Pour autant, dans les salles des pas perdus, quelques heures après le verdict, l’heure est à la temporisation. « Je vais en discuter avec mon client. » « Pour l’instant, rien n’est acté. » « Il faut que nous y réfléchissions sereinement »… répondent, un à un, les avocats de la défense. Même l’avocate de Dominique Pelicot, Me Béatrice Zavarro, a affirmé se laisser le temps de la réflexion.
Tous ont dix jours pour faire appel. Tout comme le ministère public. « Nous jugerons au cas par cas en ce qui concerne un éventuel appel, quand nous aurons reçu les motivations », a confié à l’AFP l’un de ses deux représentants, Jean-François Mayet. Seuls deux hommes, condamnés l’un comme l’autre à huit ans de réclusion criminelle, ont, pour l’heure, annoncé avoir fait appel. Il y aura donc un second procès Mazan. Mais de quelle ampleur ?
« Ils ont plus à perdre qu’à gagner »
La réflexion pour les accusés et leurs avocats n’est pas si simple. Entre la détention provisoire déjà effectuée – souvent entre quatorze et vingt mois – le jeu des remises de peine, les hommes condamnés à des peines de six, sept ou huit ans de prison pourraient demander une libération conditionnelle d’ici quelques mois, deux ans maximum. « Honnêtement, la réflexion pour certains de mes clients qui ont eu des peines autour de cinq à sept ans est rapide : ils ont plus à perdre qu’à gagner. La question se pose pour ceux qui ont eu les peines les plus lourdes », estime Me Louis-Alain Lemaire. Il compte notamment parmi ses clients, Romain V., venu six fois à Mazan et qui s’est vu attribuer la plus lourde peine : quinze ans de réclusion criminelle.
Même pour des hommes qui se sont vus condamnés à de plus lourdes peines, la question n’est pas simple.
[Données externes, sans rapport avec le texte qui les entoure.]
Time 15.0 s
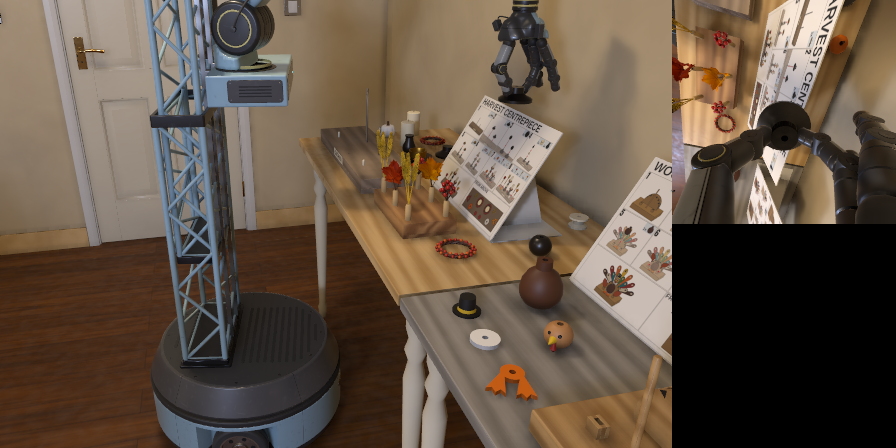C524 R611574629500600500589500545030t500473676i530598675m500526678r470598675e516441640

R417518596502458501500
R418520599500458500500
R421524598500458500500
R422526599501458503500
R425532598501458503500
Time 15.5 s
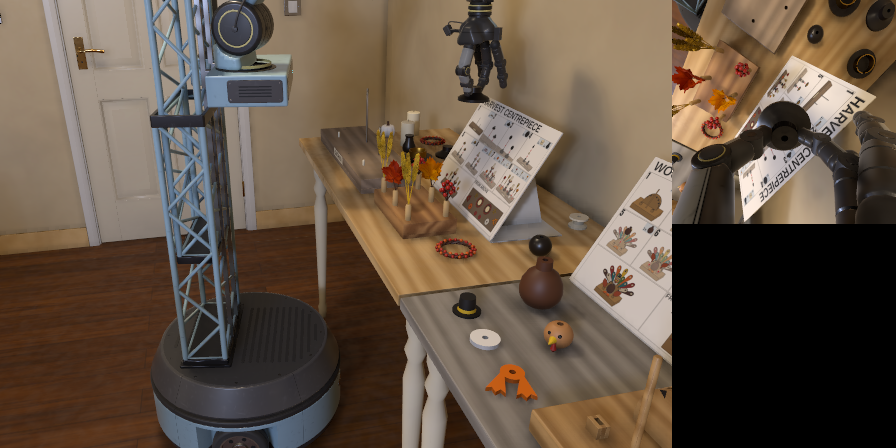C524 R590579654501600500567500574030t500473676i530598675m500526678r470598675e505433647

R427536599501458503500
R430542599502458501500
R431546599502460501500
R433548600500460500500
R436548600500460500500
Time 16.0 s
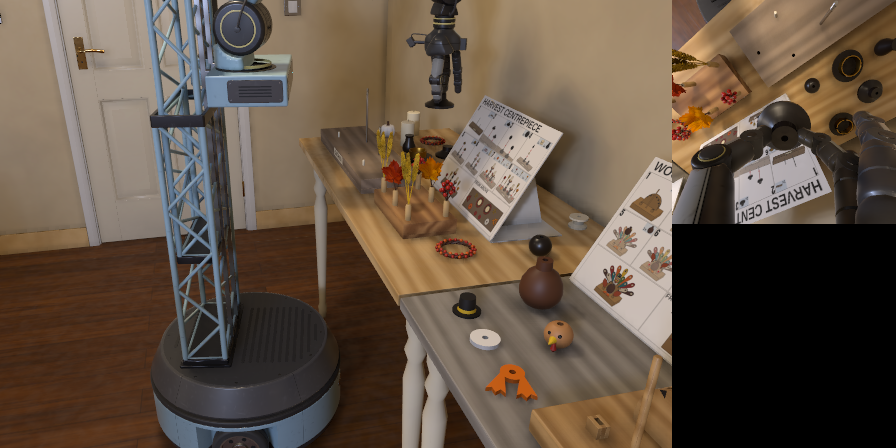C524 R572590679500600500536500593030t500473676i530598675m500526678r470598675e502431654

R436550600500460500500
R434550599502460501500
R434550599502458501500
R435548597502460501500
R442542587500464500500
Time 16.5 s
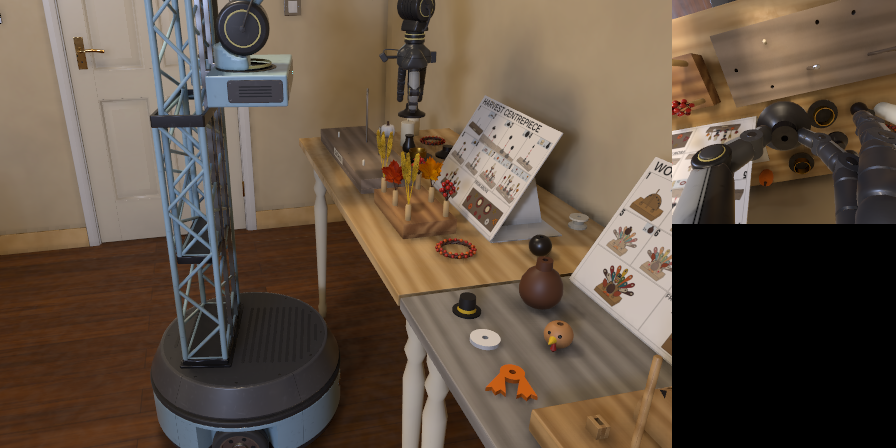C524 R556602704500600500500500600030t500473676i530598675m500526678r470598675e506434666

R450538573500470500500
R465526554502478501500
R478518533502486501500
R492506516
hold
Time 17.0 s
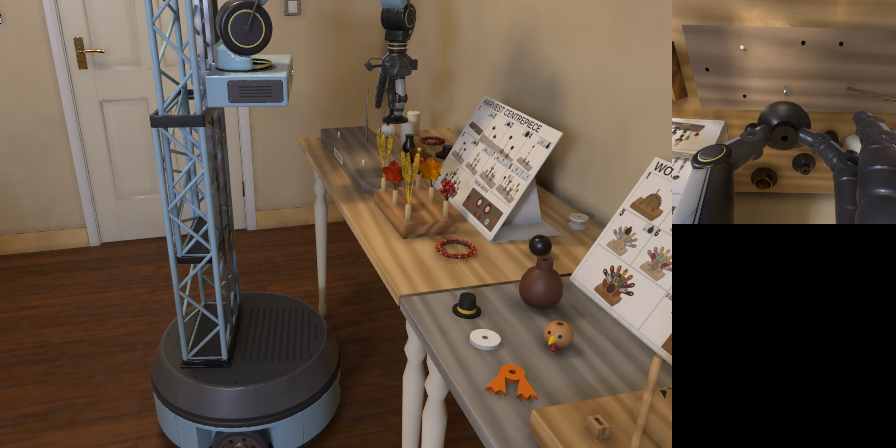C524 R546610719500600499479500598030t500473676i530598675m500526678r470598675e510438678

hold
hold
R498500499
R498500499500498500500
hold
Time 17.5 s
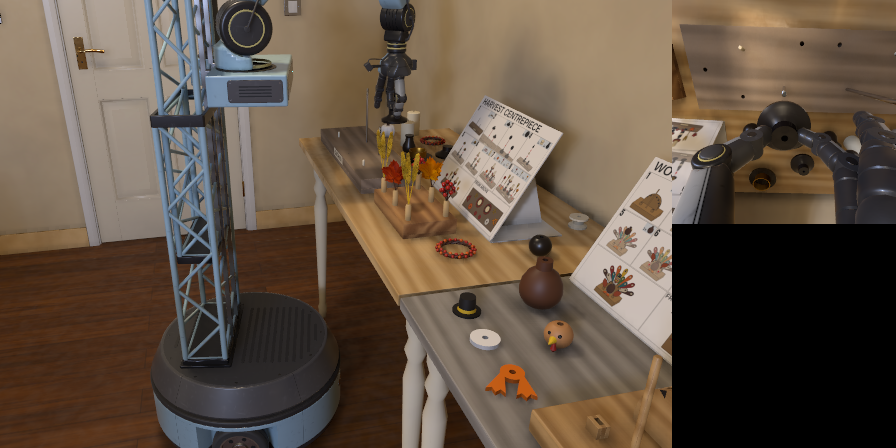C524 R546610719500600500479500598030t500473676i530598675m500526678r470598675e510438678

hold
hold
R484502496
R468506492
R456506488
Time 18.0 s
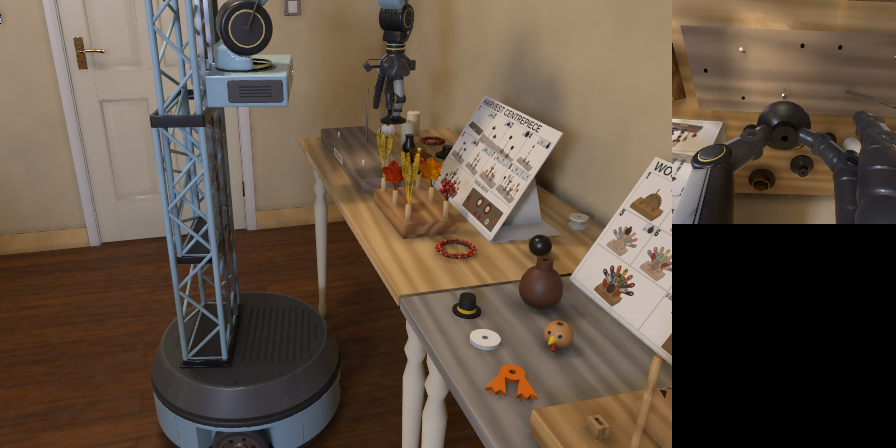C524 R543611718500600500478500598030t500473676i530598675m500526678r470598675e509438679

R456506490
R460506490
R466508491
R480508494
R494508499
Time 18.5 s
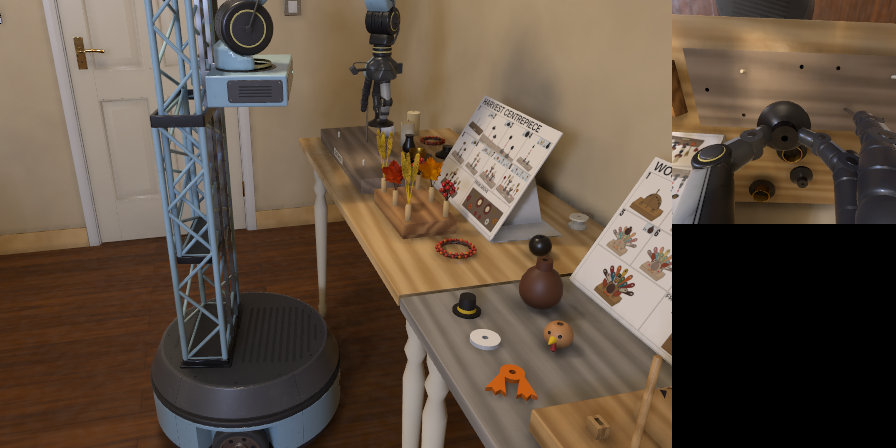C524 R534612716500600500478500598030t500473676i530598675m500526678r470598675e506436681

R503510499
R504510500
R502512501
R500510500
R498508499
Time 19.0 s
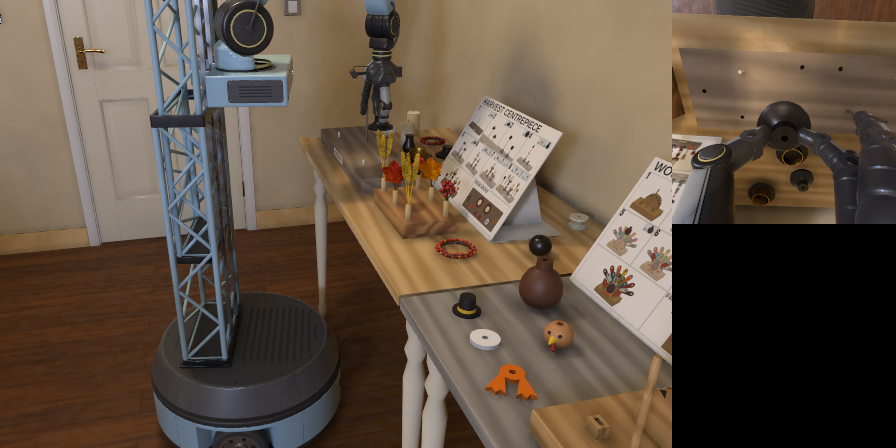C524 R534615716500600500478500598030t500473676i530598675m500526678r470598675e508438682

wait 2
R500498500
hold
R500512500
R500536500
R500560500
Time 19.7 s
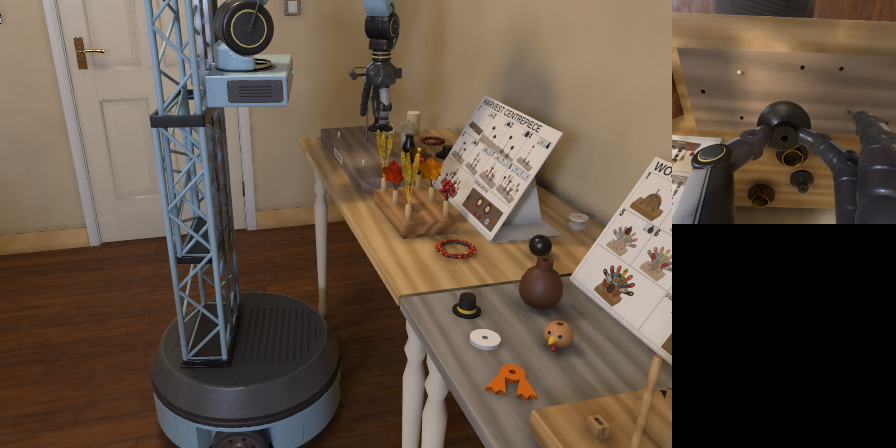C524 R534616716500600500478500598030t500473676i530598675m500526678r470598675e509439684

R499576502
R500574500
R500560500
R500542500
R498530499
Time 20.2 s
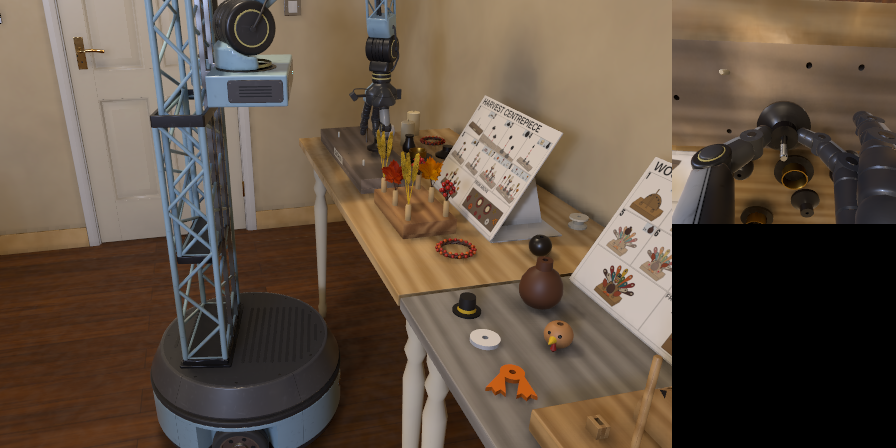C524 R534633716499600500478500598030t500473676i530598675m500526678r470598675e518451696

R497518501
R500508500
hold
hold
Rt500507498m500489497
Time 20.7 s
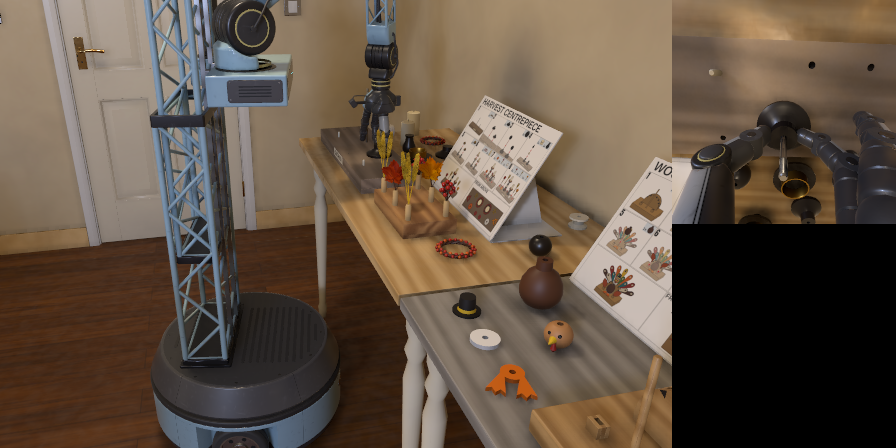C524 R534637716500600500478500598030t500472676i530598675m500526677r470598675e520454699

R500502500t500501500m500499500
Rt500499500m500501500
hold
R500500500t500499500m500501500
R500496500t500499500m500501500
Outre Dominique Pelicot, quatorze accusés ont été condamnés à des peines de dix ans ou plus. Me Gontard, l’avocat de Jean-Pierre M., a déjà annoncé qu’il n’interjetterait pas appel. Les juges se sont accordés sur une peine de douze ans de réclusion – cinq de moins que ce que réclamait le parquet – pour celui qui est présenté comme le « disciple » de Pelicot pour avoir soumis chimiquement son épouse et l’avoir violé, seul, ou avec Dominique Pelicot. « C’est un homme qui par ce verdict retrouve un peu de la place et une image auprès de sa famille. Je ne ferai pas appel », insiste le conseil.
Jury populaire
Surtout qu’en appel, le procès se tiendra devant un jury populaire (celui de la cour criminelle était composé de magistrats professionnels). Quelle analyse tireront des citoyens devant ces vidéos de viols, au cœur du dossier ? Comment réagiront-ils devant un dossier aussi emblématique ? « Je me méfie de la vox populi, insiste Me Louis-Alain Lemaire. Je pense que compte tenu du battage autour de cette affaire, il y aura forcément un biais au moment de juger. J’ai tendance à dire qu’un tiens vaut mieux que deux tu l’auras. »
Notre dossier sur le procès des viols de Mazan
Dans tous les cas, l’un des deux avocats de Gisèle Pelicot, Me Stéphane Babonneau, a indiqué ce vendredi sur France Inter que l’appel ne faisait pas « peur » à sa cliente. « Si cela devait se passer, elle nous a d’ores et déjà indiqué qu’elle y ferait face – si elle en a la santé –, évidemment, puisque c’est une dame qui a aujourd’hui 72 ans », a-t-il précisé.